Konsolosun açıklanmaları Fas ile Cezayir arasında kriz çıkarttı

Konsolosun açıklanmaları Fas ile Cezayir arasında kriz çıkarttı
TT

Konsolosun açıklanmaları Fas ile Cezayir arasında kriz çıkarttı

Konsolosun açıklanmaları Fas ile Cezayir arasında kriz çıkarttı

Fas’ın Cezayir’de görev yapan diplomatik misyonundan bir konsolosun açıklamalarının sosyal medyaya sızması iki ülke arasında krize neden oldu.
Fas’ın Vahran Konsolosu Ahradan Butahir’in Cezayir’i “düşman ülke” olarak nitelendirdiği bir videonun sosyal medyada yayınlanması sonrasında yaşanan tartışmaların ardından Fas - Cezayir ilişkileri, daha da gerginleşmeye başladı.
Ahradan Butahir’in konsolosluk binası önünde bir grup Faslıyla konuşurken çekilen görüntüleri geçen çarşamba günü sosyal medya kanallarında yayımlanmıştı.
Görüntülerde Faslılara konsolosluğun önünden ayrılmaları çağrısı yapan Butahir’in, “Biliyorsunuz, düşman ülkenin toprağında bulunuyoruz” demesi dikkati çekmişti.
Vahran’daki Fas Konsolosu Butahir ise ‘Alyaoum24’ internet sitesine yaptığı açıklamada, Cezayir’i ‘düşman ülke’ olarak nitelendirdiği iddialarını yalanlayarak, konuşmasının montajlandığını savunmuştu.
Bu çerçevede Cezayir Temsilciler Meclisi Başkanı Süleyman Şenin, 14 Mayıs’ta “Cezayir, barış ve kardeşliğin savunucusudur.

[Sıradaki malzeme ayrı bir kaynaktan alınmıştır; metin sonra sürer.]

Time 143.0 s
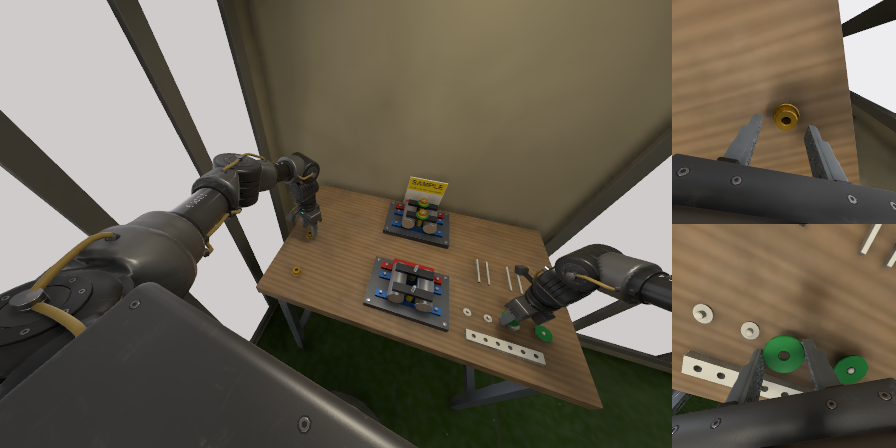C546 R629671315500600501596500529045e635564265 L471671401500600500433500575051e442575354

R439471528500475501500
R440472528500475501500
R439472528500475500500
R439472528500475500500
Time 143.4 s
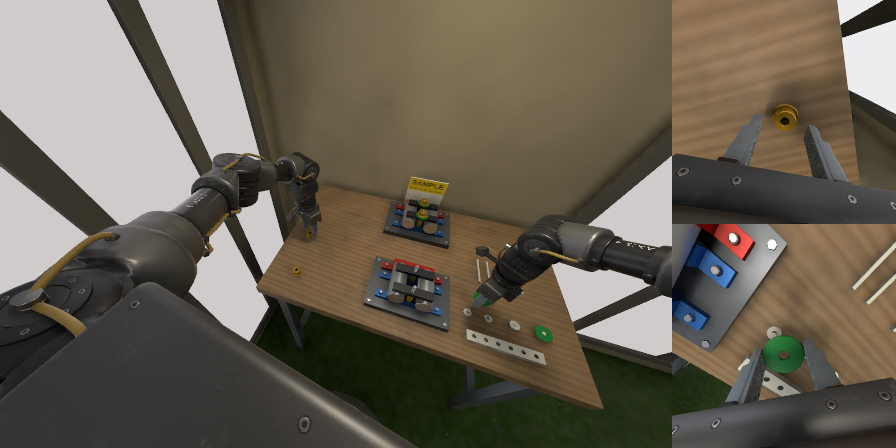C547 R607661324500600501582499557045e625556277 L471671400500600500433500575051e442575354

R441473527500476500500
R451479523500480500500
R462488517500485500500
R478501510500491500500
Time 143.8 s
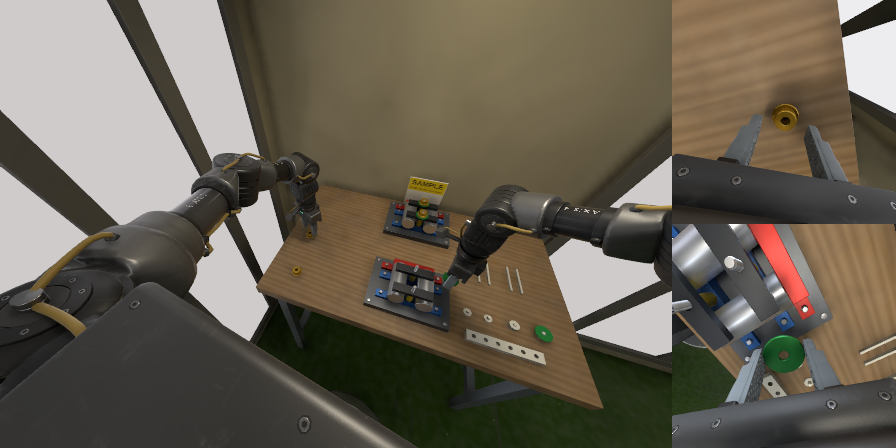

Egemenliğinin ve dinamiklerinin hedef alınmasını kabul etmemektedir” ifadelerini kullandı. Şarku’l Avsat’ın Alman Haber Ajansı’ndan (DPA) aktardığı habere göre ise Vahran konsolosunun görevine son verilebilir.
Şenin, 14 Mayıs’ta parlamentoda düzenlenen sözlü bir oturum sırasında, “Cezayirliler, gurur sahibidir. Konuklarını memnuniyetle karşılarlar. Ancak egemenliğimizin ve dinamiklerimizin hedef alınmasını kabul etmiyoruz. Ancak Cezayir her zaman barışsever bir ülke olmuştur ve olmaya devam edecektir, barış için çabalayacaktır. Fakat diğer bir taraftan ne yazık ki Ramazan ayının son 10 orucunu tutarken, Cezayirlilerin havasını neyin bozabileceğine de tanık olduk” değerlendirmesinde bulundu.
Şenin, Cezayir Halkçı Hareketi Başkanı Hac Şeyh Barbara’nın ‘Fas konsolosunun Vahran’dan kovulması’ talebine de yanıt verirken, “Biz barış savunucularıyız, düşmanımız yok. Fas, kardeş bir ülkedir ve Batı Sahra sorunu da uluslararası hukukun sorunudur. Birleşmiş Milletler’in (BM) kararlarına saygı duyulmasını destekleyeceğiz. Bu konsolosun Cezayir’den geri çağrılacağını umuyorum” dedi.
Cezayir’de sosyal medya organlarında geniş çaplı tepkilere neden olan, Fas Konsolosuna atfedilmiş ifadelere ilk yanıt Süleyman Şenin’den geldi.
‘Bölgedeki nüfuz mücadelesinin yanı sıra, Sahra çatışması ve Cezayir'in ayrılıkçı Polisario’ya desteğine’ atıfla, Cezayir ve Faslı yetkililerden gelen bir ifadenin ‘iki komşu ülke arasındaki gerginliği tırmandırdığı ve krizi derinleştirdiği’ bu durum, ilk kez yaşanmıyor.
Bu çerçevede Cezayir Cumhurbaşkanı Abdulmecid Tebbun, birkaç gün önce Tarafsız Ülkeler Hareket Temas Grubu’nun video konferans aracılığıyla gerçekleştirdiği bir zirvesi sırasında, Fas’a sözlü saldırıda bulunarak, Filistin meselesinde olduğu gibi Sahra’nın da işgal altında olduğuna dikkat çekti.
Rabat, yeni bir cumhurbaşkanının seçilmesinden sonra ‘iki komşu ülke arasında karşılıklı güven ve yapıcı diyalog temelinde yeni bir sayfa açılacağına’ dair umutlarını dile getirmiş ve bu, Fas Kralı 6. Muhammed tarafından Abdulmecid Tebbun’a gönderilen bir tebrik mesajında da görülmüştü. Fas Kralı, daha önce ise Cezayir’e, aralarındaki ilişkileri canlandırmak için ‘siyasi bir diyalog ve istişare mekanizması’ önerisinde bulunmuştu. Ancak Cezayir tarafından herhangi bir yanıt almamıştı.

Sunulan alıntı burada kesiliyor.